To check for unit roots in the panel, we employ the Augmented Dickey Fuller test for each individual series. For individual series, which show the presence of a unit root, we take the first difference of the variables and check again for unit roots. In case the series is stationary, we take the first difference of the variable in the regression. If, the series still has a unit root, we take the second difference and check for unit roots, till the series is stationary. Variables that have a unit root are summarized in Appendix 1. We use panel regression (Fixed effects) to estimate our model.

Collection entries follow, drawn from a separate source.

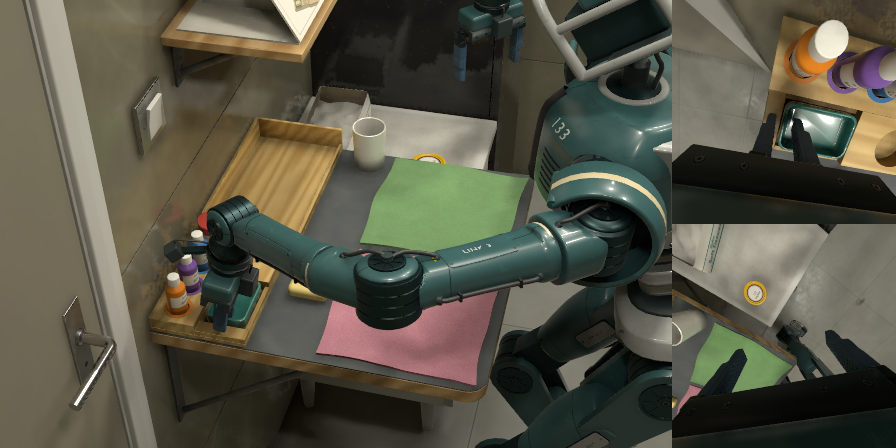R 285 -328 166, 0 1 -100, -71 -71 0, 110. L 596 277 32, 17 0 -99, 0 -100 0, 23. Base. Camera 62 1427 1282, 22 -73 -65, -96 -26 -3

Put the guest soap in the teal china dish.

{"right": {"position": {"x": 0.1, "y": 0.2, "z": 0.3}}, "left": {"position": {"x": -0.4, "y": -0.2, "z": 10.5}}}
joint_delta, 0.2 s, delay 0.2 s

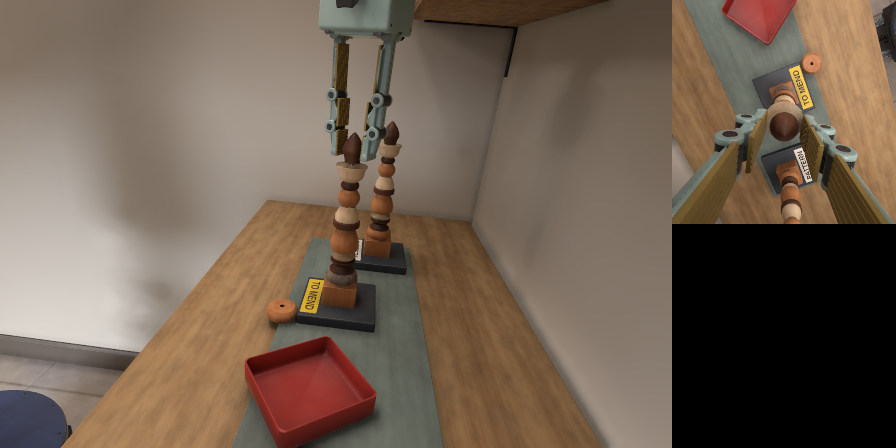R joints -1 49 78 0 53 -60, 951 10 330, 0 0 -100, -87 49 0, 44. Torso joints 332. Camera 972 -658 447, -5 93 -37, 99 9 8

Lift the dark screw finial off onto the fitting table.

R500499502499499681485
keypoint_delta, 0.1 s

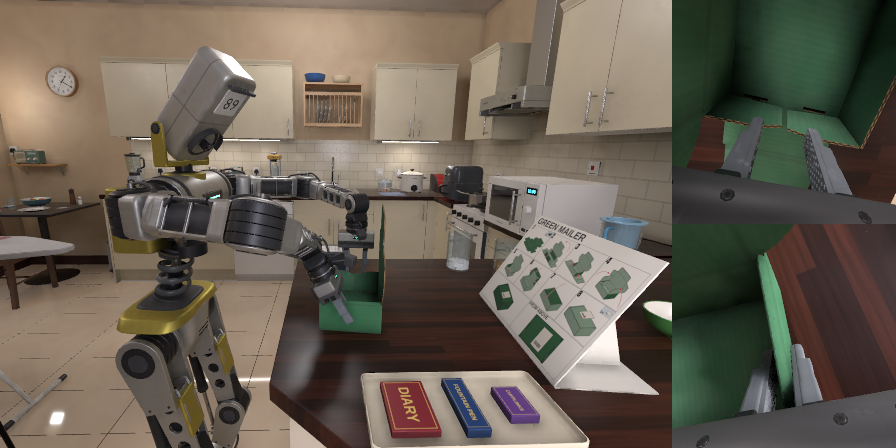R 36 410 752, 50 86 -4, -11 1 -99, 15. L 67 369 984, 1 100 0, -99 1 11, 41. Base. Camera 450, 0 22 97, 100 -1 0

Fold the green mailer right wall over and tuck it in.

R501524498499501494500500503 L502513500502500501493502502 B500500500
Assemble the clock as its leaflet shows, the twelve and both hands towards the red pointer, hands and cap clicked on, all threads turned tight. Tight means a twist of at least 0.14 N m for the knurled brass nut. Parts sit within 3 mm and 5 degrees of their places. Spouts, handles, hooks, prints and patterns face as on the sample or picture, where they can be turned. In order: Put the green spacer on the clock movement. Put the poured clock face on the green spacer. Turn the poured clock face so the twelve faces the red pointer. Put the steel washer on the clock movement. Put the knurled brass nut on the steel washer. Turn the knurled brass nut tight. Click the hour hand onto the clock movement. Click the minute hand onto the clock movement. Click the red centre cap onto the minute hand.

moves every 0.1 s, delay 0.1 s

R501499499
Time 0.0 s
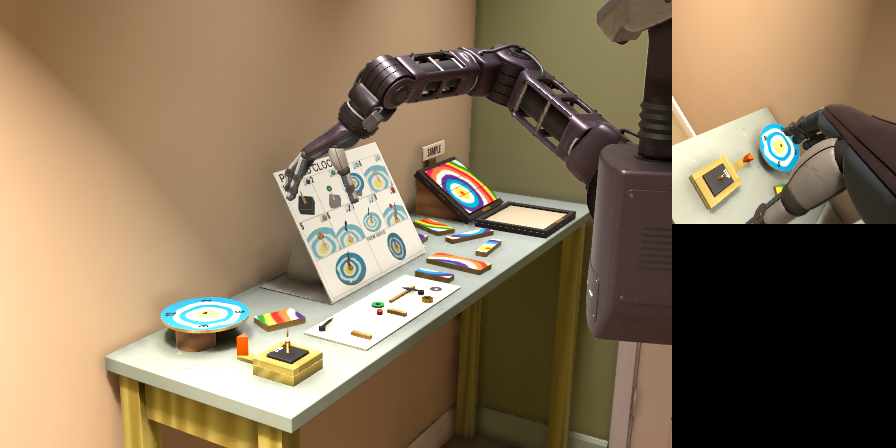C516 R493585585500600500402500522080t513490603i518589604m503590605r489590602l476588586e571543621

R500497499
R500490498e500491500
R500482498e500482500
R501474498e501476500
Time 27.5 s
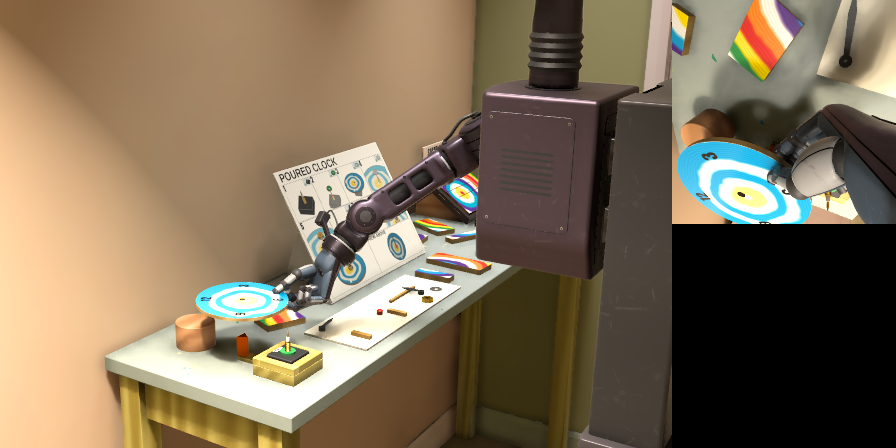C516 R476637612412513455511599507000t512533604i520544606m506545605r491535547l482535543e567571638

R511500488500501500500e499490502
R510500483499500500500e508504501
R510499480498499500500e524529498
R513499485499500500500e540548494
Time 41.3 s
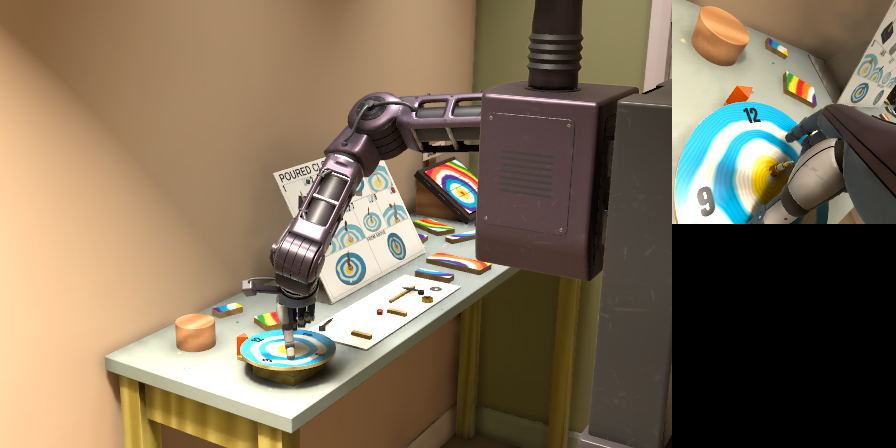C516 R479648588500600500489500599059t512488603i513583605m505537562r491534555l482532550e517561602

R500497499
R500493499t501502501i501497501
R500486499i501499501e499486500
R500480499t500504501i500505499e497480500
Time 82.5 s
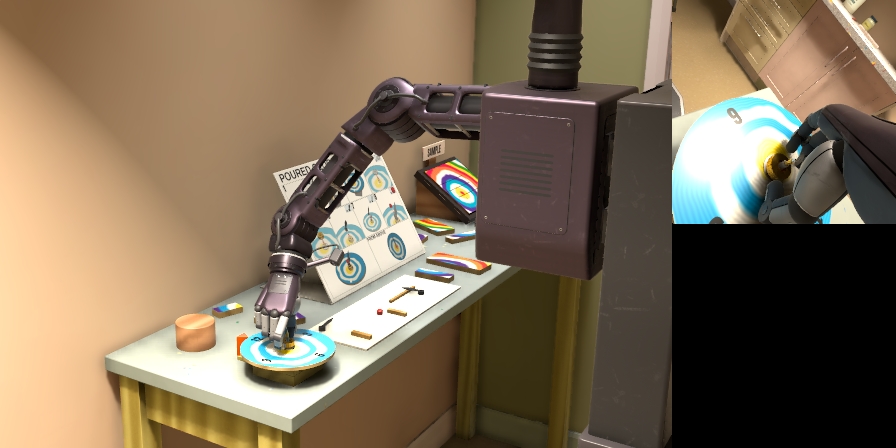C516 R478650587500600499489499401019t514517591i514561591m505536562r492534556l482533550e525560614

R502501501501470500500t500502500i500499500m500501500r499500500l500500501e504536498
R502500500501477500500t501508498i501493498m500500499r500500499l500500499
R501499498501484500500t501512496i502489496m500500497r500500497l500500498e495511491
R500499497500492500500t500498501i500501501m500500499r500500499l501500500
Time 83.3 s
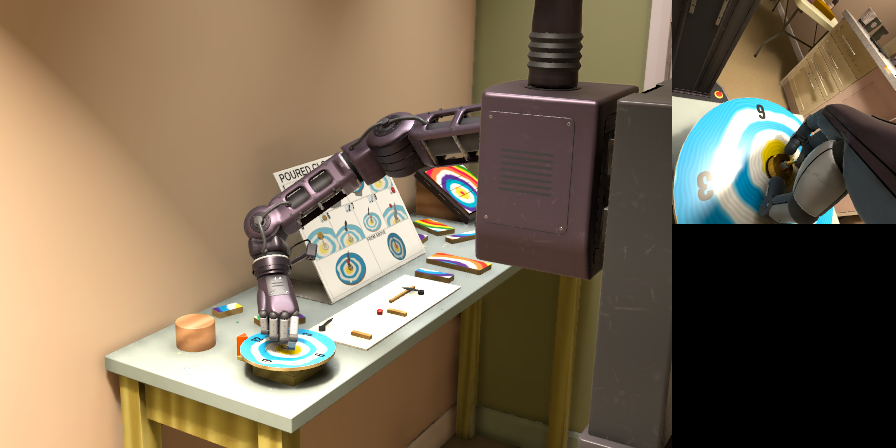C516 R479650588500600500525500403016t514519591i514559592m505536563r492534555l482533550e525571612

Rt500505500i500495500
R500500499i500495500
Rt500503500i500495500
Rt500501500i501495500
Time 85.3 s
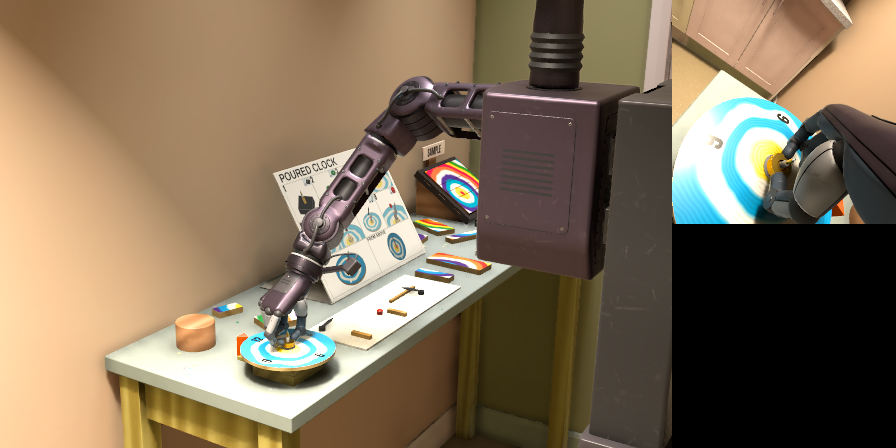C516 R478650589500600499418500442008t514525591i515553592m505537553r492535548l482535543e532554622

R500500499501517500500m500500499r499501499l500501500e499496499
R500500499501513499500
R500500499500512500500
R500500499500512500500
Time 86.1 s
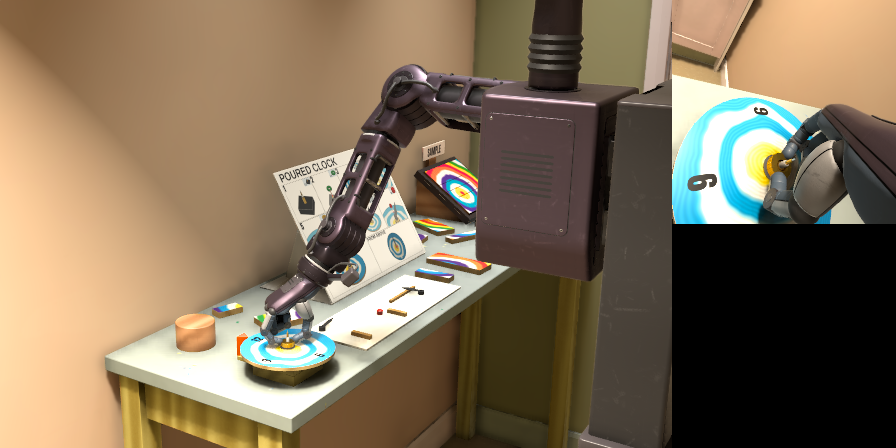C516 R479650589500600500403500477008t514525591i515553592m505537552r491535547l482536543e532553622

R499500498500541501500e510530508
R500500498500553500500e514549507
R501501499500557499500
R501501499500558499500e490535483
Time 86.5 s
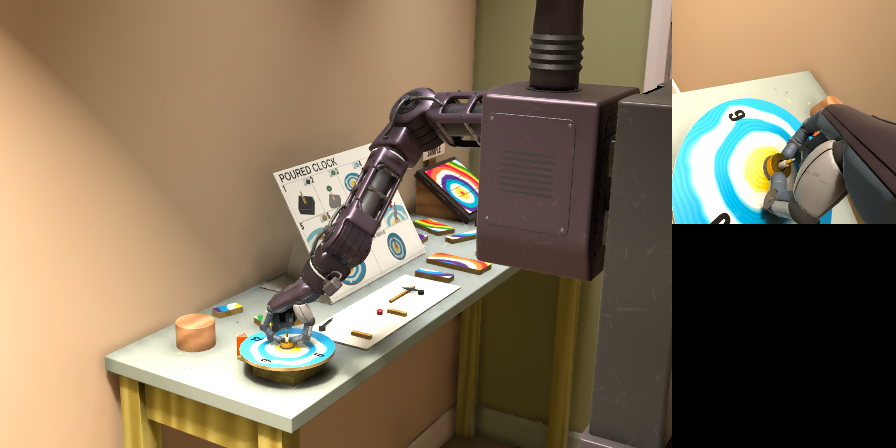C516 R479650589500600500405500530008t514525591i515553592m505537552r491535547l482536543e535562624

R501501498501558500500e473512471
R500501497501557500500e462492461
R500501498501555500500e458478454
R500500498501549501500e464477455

Generally, in panel regression, if the time component does not excessively exceed the cross-section component, fixed effects should suffice. Autocorrelation and heteroscedasticity are two problems that occur in panel regression. To control for both, we estimate the equation using robust standard error estimates which controls for cross-section heteroscedasticity and

correlation within a cluster.

The descriptive statistics for the explanatory variables of disaggregate flows is the same as that for aggregate flows. The descriptive statistics for the dependent variables is presented below –

Table 4 – Disaggregate gross capital inflows (Dependant Variables)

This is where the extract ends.